Изменить стиль страницы

Наступил момент, когда миссис Гулд обычно незаметно удалялась в собственную маленькую гостиную, смежную с «большой». Ожидая Антонию, она встала и, грациозная, слегка усталая, внимательно слушала главного инженера железной дороги, который медленно и без единого жеста рассказывал ей что-то по всей видимости смешное, поскольку глаза у нее весело блестели. Антония, прежде чем отойти от окна, чтобы присоединиться к миссис Гулд, на мгновенье повернула голову к Декуду.

— Почему вы допускаете, что человек может считать свою мечту недостижимой? — быстро проговорила она.

— Осуществления своей мечты я буду добиваться до конца, Антония, — ответил он сквозь зубы, поклонившись очень низко и несколько отчужденно.

Главный инженер все еще продолжал свою забавную историю. Железнодорожное строительство в Южной Америке отличалось специфическими особенностями, которые представлялись ему невероятно комичными, и он отлично рассказывал о дикарских предрассудках и дикарской хитрости, с которыми ему приходилось здесь сталкиваться.

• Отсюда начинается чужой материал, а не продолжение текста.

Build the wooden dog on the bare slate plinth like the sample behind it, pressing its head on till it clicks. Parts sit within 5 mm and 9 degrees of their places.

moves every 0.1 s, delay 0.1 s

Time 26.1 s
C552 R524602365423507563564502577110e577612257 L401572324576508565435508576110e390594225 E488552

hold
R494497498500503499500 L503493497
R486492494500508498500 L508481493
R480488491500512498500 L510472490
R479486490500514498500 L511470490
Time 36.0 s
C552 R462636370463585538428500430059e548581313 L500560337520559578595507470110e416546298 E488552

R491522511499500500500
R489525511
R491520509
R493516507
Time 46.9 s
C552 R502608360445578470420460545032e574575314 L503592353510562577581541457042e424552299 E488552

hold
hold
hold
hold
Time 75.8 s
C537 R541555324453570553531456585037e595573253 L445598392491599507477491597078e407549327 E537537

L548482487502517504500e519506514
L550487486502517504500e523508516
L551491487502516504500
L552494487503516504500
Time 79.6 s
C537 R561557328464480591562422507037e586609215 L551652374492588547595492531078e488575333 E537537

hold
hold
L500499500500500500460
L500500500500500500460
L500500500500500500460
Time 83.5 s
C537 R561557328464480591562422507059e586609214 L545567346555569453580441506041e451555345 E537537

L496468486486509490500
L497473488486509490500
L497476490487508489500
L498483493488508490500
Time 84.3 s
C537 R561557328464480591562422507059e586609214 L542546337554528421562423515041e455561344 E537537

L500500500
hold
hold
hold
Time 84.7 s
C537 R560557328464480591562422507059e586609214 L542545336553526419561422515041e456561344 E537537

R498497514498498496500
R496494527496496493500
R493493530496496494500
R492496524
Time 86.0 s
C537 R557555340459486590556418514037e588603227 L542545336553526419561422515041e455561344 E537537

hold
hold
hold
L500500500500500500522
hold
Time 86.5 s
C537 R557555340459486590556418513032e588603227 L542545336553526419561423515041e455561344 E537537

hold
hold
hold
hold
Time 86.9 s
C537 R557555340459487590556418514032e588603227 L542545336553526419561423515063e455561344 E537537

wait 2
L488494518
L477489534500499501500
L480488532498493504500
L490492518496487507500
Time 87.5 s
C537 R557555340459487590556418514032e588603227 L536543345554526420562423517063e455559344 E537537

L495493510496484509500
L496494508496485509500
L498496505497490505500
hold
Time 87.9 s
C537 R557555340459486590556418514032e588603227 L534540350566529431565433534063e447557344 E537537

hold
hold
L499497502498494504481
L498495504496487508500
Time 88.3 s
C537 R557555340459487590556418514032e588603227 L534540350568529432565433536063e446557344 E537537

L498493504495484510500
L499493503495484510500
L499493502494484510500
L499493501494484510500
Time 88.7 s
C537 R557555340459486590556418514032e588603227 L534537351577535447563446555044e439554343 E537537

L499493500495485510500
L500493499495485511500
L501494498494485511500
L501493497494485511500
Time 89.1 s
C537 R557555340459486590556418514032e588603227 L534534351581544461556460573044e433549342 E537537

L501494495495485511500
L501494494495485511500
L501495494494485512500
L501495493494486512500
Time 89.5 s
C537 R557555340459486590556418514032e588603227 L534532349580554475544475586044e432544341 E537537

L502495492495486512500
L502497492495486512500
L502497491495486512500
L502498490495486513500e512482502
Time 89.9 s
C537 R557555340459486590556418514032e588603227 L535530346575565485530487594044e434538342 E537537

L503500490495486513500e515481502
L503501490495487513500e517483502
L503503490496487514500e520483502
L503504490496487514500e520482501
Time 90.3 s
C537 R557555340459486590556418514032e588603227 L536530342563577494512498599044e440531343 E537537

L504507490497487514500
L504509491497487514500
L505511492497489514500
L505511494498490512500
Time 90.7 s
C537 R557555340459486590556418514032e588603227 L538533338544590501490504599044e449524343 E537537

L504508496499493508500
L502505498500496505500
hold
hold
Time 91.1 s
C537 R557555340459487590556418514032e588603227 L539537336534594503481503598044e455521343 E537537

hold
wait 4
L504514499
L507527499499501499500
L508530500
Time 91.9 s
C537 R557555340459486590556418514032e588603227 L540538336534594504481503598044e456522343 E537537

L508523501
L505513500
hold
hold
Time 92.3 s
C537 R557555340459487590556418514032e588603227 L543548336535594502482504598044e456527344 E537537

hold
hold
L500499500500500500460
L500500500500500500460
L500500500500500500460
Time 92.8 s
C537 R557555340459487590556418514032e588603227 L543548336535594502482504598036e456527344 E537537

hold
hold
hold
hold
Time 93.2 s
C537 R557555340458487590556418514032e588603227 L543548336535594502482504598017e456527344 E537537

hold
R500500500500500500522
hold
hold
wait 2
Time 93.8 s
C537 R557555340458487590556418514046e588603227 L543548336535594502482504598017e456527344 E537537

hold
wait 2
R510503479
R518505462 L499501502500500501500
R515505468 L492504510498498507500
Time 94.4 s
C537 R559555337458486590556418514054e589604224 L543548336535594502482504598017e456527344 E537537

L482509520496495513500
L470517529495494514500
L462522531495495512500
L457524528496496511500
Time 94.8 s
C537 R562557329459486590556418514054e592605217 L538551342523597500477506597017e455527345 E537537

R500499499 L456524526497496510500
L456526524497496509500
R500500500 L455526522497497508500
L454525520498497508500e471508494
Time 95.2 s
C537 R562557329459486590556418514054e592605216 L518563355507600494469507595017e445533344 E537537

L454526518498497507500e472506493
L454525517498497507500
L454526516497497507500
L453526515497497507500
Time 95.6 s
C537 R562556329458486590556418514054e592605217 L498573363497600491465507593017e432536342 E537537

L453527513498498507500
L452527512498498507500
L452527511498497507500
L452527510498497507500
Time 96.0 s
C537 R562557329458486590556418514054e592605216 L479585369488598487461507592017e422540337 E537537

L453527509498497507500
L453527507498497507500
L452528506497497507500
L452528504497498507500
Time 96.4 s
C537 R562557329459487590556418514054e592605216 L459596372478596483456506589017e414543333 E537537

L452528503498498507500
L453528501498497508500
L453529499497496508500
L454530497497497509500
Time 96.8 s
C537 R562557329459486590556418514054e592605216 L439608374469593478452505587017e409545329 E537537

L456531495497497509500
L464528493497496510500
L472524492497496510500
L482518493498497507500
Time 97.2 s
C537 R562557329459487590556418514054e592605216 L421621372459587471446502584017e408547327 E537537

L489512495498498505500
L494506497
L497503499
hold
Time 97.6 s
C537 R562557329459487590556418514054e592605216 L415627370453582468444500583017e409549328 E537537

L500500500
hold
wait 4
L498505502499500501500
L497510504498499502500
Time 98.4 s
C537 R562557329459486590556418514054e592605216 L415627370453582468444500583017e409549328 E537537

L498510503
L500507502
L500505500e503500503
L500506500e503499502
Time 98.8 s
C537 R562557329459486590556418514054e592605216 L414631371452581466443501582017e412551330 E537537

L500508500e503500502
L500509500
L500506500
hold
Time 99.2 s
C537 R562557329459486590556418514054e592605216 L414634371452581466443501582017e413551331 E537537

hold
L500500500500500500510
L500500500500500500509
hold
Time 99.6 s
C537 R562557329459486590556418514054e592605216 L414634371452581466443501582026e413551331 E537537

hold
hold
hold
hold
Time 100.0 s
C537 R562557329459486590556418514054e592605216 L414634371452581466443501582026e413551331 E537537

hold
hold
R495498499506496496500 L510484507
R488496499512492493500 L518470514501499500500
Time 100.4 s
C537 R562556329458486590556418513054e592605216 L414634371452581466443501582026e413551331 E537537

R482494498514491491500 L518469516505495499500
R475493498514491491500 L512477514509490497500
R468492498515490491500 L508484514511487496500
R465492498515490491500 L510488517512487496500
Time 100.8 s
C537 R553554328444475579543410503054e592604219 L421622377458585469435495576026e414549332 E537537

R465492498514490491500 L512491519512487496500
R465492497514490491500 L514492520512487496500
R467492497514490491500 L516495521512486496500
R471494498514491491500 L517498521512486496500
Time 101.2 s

Он последовал за дамами, выходившими из гостиной, и миссис Гулд очень внимательно его слушала. Никто не обратил внимания, как все они вышли сквозь стеклянную дверь на галерею. Лишь высокий священник, который молча и торжественно, сцепив за спиной руки, разгуливал по гостиной, на мгновенье приостановился и посмотрел им вслед. Отец Корбелан, которого Декуд увидел из окна, когда тот входил в Каса Гулд, за все время пребывания в гостиной не обратился ни к кому ни с единым словом. Длинная узкая сутана подчеркивала его высокий рост; могучий торс при ходьбе наклонялся вперед; а прямая черная полоска сросшихся бровей, резкие очертания костлявого лица, белая отметина шрама на выбритой до синевы щеке (память, оставленная упорствующими в языческих заблуждениях индейцами, на которых его преподобие обрушил свой проповеднический пыл) придавали облику служителя божьего не респектабельный вид — он смахивал на капеллана разбойничьей шайки.

Отец Корбелан разжал руки и погрозил Мартину узловатым пальцем.

Ностромо i_024.jpg

В гостиную вошла Антония. Декуд сделал шаг в ее сторону. Но остался у самого окна. Он стоял, касаясь занавеси спиной, и лицо его выражало притворную серьезность, как у взрослых, участвующих в детской игре. Он невозмутимо поглядел на грозящий ему перст священника.

— Сегодня на площади я наблюдал, как ваше преподобие произнесли специальную проповедь с целью обратить генерала Барриоса в христианскую веру, — сказал он, стоя совершенно неподвижно.

— Несусветная чушь! — прогремел низкий голос отца Корбелана, и все головы повернулись к нему. — Он пьяница. Сеньоры, бог вашего генерала — бутылка!

При первых же звуках этого властного презрительного голоса наступило неловкое молчание, словно все собравшиеся внезапно утратили уверенность в себе. Впрочем, никто не стал оспаривать мнение отца Корбелана.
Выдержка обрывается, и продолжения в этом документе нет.